When I opened my practice, I tried to protect clients’ privacy through the physical arrangement of entrances/exits.  Forget it. “Hey Doc, I saw Jim’s car in your parking lot. Does he see you?” I gave high profile clients (mayor, physician, school principal) the first or last appointment. That didn’t work either.

Most of my clients appreciate my efforts to protect their privacy, but understand the limits of those efforts given the reality of small-town life. The few who don’t are usually obsessive, perfectionistic, or have unrealistic expectations. With these clients, one of two things is possible.  Either they explore their issue or terminate treatment.

Expect the Occasional Breach

For years, the fear that I’d slip and compromise my clients’ treatments haunted me.

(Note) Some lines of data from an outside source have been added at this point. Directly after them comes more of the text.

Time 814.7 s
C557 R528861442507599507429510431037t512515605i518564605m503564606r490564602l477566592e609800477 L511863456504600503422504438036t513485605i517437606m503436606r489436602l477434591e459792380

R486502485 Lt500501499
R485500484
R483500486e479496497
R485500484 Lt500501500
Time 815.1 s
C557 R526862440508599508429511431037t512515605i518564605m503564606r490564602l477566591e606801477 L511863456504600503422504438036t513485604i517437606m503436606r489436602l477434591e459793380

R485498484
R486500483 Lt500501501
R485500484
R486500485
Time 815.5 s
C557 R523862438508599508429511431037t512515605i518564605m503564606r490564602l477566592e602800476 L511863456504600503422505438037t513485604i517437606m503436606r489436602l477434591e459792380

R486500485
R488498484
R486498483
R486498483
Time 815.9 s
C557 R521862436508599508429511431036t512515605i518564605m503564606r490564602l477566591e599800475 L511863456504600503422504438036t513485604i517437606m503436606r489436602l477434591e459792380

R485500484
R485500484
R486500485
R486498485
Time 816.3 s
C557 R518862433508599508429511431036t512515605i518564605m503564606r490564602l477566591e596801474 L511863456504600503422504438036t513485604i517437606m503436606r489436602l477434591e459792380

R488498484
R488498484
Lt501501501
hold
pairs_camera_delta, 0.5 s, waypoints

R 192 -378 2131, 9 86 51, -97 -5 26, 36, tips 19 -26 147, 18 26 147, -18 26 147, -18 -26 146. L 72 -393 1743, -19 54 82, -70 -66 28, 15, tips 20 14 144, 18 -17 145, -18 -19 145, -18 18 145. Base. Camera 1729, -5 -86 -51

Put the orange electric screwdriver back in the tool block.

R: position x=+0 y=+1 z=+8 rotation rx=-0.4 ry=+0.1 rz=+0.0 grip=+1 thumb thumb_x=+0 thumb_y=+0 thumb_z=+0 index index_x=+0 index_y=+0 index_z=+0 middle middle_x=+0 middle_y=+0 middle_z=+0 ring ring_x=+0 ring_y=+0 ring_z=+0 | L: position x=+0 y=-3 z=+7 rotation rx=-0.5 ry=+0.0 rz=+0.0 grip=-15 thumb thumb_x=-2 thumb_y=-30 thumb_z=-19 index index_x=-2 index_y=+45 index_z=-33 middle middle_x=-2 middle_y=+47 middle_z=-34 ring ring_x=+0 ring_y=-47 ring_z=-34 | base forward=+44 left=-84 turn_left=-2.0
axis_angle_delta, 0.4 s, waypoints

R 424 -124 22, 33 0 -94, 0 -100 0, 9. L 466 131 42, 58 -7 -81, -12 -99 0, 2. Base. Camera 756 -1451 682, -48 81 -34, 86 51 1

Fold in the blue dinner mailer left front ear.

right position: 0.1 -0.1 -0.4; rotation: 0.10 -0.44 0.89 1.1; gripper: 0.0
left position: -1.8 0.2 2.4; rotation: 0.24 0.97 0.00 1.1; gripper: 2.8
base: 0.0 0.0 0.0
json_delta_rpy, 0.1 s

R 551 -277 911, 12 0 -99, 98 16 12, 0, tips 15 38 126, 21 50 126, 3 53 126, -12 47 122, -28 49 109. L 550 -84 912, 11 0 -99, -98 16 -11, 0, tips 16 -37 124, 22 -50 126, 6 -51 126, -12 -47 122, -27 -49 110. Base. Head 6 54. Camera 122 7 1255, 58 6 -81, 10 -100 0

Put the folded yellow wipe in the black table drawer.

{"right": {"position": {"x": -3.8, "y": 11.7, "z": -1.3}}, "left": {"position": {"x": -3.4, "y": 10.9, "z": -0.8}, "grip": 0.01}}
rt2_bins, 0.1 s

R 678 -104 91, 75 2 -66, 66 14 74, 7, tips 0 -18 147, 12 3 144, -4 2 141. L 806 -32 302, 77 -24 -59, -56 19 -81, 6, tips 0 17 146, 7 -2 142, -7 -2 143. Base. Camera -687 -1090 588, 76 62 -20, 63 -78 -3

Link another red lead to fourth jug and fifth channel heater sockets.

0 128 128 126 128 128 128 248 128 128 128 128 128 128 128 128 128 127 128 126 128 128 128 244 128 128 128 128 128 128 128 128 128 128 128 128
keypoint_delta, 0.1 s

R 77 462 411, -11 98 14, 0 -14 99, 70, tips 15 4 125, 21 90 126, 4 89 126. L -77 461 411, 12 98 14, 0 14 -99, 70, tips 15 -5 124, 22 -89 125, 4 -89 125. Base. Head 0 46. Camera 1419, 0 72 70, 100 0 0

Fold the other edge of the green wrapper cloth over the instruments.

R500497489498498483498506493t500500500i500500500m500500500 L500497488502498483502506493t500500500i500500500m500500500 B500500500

Maintaining constant vigilance was exhausting, and worse, didn’t work. A confidentiality breach proved inevitable. The first time, I didn’t handle it well, much less therapeutically. I was defensive and ashamed.  After, I felt helpless as to how to make reparations. These are the responses that follow trying, and failing, to control the uncontrollable.

To regain professional equilibrium, it’s necessary to let that shame (or your variant) go. Otherwise, you’ll be stuck in it, which disconnects you from  clients and productive work. I’m not saying to stop being rigorous about maintaining clients’ confidence. Instead, use the energy you’re spending on worrying to rebuild the client’s trust if a breach happens. Doing this successfully requires you to accept the client’s upset and use it—and the breach—as a clinical tool to advance treatment.

Teaming Up with Your Client

In my own practice, I carefully screen my clients’ attitudes about referrals before accepting them. When longtime client Mary asked me if I’d treat her sister, Cindy, I ran her through six questions I call the Consent Checklist. It serves three purposes:

• With each step I learn more about Mary through closely observing her verbal and nonverbal responses

• Each step shows Mary my primary commitment is to her treatment

• With each yes, Mary accepts responsibility to partner constructively with me in the event of a breach.

I tactfully decline the referral at any point Mary becomes uncomfortable or says no.

Here’s how the Checklist looks in action:

1. “Does Cindy want to come in?” If the answer is no (it’s Mary’s idea, not Cindy’s), I tactfully decline.

2. If yes, I ask, “What if I accidentally reveal something to Cindy that you told me about her?”

3. If she’s okay with that, I ask “What if Cindy tells me something about you that you haven’t told me and I bring it up in here?”

4. If that’s okay too, I go on. “If I take on Cindy, I’ll be just as committed to her as I am to you.” If Mary is ambivalent about sharing me, I don’t accept the referral.

5. If she’s okay with that, I ask, “What if you tell me something about Cindy that I decide I have to share with her? I’ll have to tell her you told me. Or vice versa.” If she balks, I don’t take the referral.

6. If she’s okay, I finish with, “Today, you think you’ll be fine with it, but what if you’re not? Are you prepared to deal with the fallout?”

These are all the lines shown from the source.